T.C. İstanbul Anadolu 11. ASLİYE TİCARET MAHKEMESİ
ESAS NO: 2019/1186 Esas
KARAR NO: 2023/276
DAVA: Banka Dışındaki Diğer Kredi Kuruluşlarına İlişkin Düzenlemelerden Kaynaklanan (Alacak)
DAVA TARİHİ: 29/05/2018
KARAR TARİHİ: 29/03/2023
Mahkememizde görülmekte olan Banka Dışındaki Diğer Kredi Kuruluşlarına İlişkin Düzenlemelerden Kaynaklanan (Alacak) davasının yapılan açık yargılaması sonunda,
GEREĞİ DÜŞÜNÜLDÜ:
Davacı vekili dava dilekçesinde; Müvekkilinin rehin alacaklısı konumunda olması nedeni ile ——ait işyerindeki hırsızlık olayında bakır ihtiva eden enerji nakil kablolarının çalındığı——- tarihleri arasında geçerli sigortalıya ait elektrik santralini kapsayan davalıya ait işyeri paket sigorta poliçesinde hasarın davalıya ihtar edildiğini, —– tarihinde ekspertiz raporu düzenlenerek hasar miktarının —- olarak tespit edildiğini, davacının poliçede daimi mürtehin sıfatına haiz olması nedeniyle menfaat ve hak sahibi konumunda olduğunu, davalı ile 750.000,00 euro tutarında hasar bedelinin ödeneceği konusunda mutabakat sağlanmasına rağmen davalı tarafından 250.000,00 euro ödemesi için kısmi tazminat makbuzu ve ibranamenin düzenlenerek gönderildiğini, 500.000,00 euro tutarındaki hasarın da 22.12.2017 tarihinden itibaren 30 gün içinde ödeneceğinin beyan edilmesine rağmen ödemenin yapılmadığını bu nedenle 750.000,00 euro hasar bedelinin faiziyle birlikte davalıdan tahsili ile müvekkiline ödenmesini talep ve dava etmiştir.

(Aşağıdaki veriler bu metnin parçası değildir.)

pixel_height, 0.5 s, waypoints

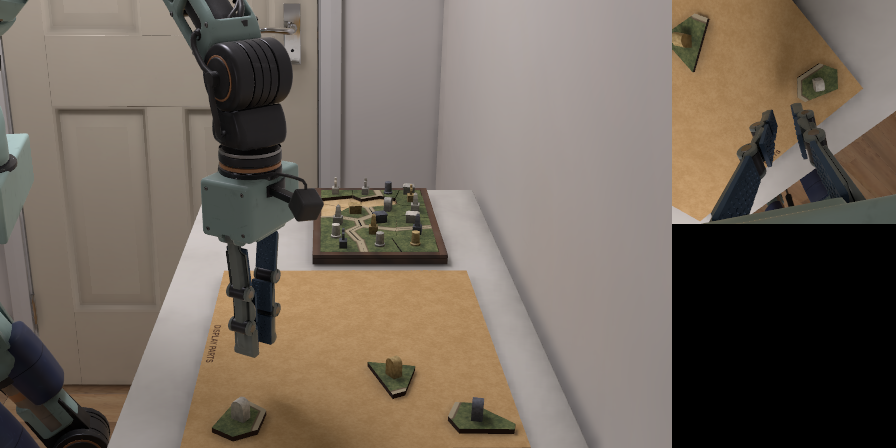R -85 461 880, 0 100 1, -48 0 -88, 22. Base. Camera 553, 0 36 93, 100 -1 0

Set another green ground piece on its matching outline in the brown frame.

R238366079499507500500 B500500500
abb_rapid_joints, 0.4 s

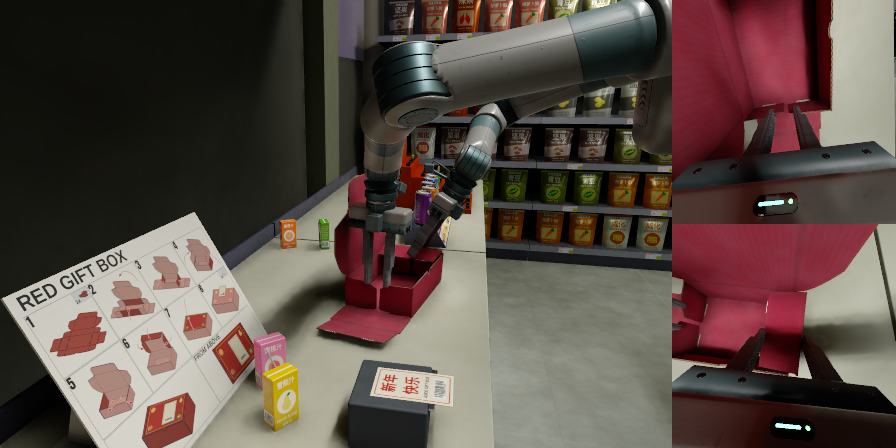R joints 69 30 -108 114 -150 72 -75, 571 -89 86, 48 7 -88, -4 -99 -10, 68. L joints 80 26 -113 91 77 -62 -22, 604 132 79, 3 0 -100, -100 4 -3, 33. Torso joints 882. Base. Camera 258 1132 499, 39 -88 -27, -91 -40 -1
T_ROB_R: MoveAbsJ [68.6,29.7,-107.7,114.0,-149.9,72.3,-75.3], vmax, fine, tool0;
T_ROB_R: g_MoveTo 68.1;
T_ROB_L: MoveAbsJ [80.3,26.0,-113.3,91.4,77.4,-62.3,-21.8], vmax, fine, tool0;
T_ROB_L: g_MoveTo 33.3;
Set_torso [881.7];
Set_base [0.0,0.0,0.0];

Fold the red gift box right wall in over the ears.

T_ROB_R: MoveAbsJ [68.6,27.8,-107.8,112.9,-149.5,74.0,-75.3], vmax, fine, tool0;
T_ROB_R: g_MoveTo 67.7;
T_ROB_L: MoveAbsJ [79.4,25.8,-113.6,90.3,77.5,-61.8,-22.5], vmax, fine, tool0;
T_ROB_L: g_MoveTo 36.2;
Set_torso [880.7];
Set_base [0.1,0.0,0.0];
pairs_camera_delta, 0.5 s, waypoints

Davalı vekili cevap dilekçesinde özetle; şirketlerince ——– ——işyeri paket sigorta poliçesi kapsamında, sigortalı —— adına teminat altına alınan —— tarihinde hırsızlık olduğu gerekçesiyle tazminat talebi ile hasar ihbarında bulunulduğunu, başvuru üzerine ——- dosyasının açıldığını, davayı kabul anlamına gelmemek kaydıyla hırsızlık sigortası genel şartları 4.5. maddesine göre; sigortalının hizmetinde bulunan kimselerce yapılan hırsızlık ve tahribat” yapılması hali ek sözleşme ile teminat kapsamına dahil edilebilecek hallerden biri olmakla beraber bu konuda bir ek sözleşme bulunmadığını, bu durumda genel şartların 5.d. maddesine göre sigortalıyla birlikte yaşayan veya birlikte oturan kimseler tarafından yapılan hırsızlık ve tahribatın teminat dışında kaldığını, —–sayılı soruşturma dosyası incelendiğinde; —–olay yerinden alınan svaplardan analiz edilen madde ile (motor yağı) şüpheli ———– ellerinden alınan svaplardaki maddenin aynı olduğu..” şeklinde yazdığını, hırsızlığa ilişkin ——- tarafından tahkikat sürecinin yürütüldüğünü, ——— tarafından hazırlanacak iddianameye müteakip vakıanın seyrinin değişmesi ve hasarın teminat dışında kalma ihtimali bulunduğu için tazmintaın ödenmesi hususunun tereddüt oluşturduğunu, ——- poliçede rehinli alacaklı sıfatı ile yer aldığını, bu sebeple davadan önce müvekkili sigorta şirketine, ——– tarihli borç ödeme muhtırası gönderildiğini, ancak hırsızlık olayına ilişkin soruşturmanın devam etmesi ve hasar ile ilgili reasürörlerden——–beklenmesi yönündeki görüşü sebebiyle talep edilen 750.000,00 euro hasar bedelinin ödenmesi işlemlerinin askıya alındığı 12.02.2018 tarihli dilekçe ile bildirdiklerini, dava konusu kaza ile ilgili olarak yeterli bilgi ve belge ile ihbarda bulunulmadığını, ancak dava tarihinden itibaren yasal faize hükmedilebileceğini, müvekkili şirket yönünden davanın reddine, soruşturma dosyasının sonuçlanmasının bekletici mesele yapılmasına, aksi halde izah ettikleri hususlar nazara alınarak karar ittihazını, yargılama giderleri ile vekalet ücretinin davacı taraf üzerine bırakılmasına karar verilmesini talep etmiştir.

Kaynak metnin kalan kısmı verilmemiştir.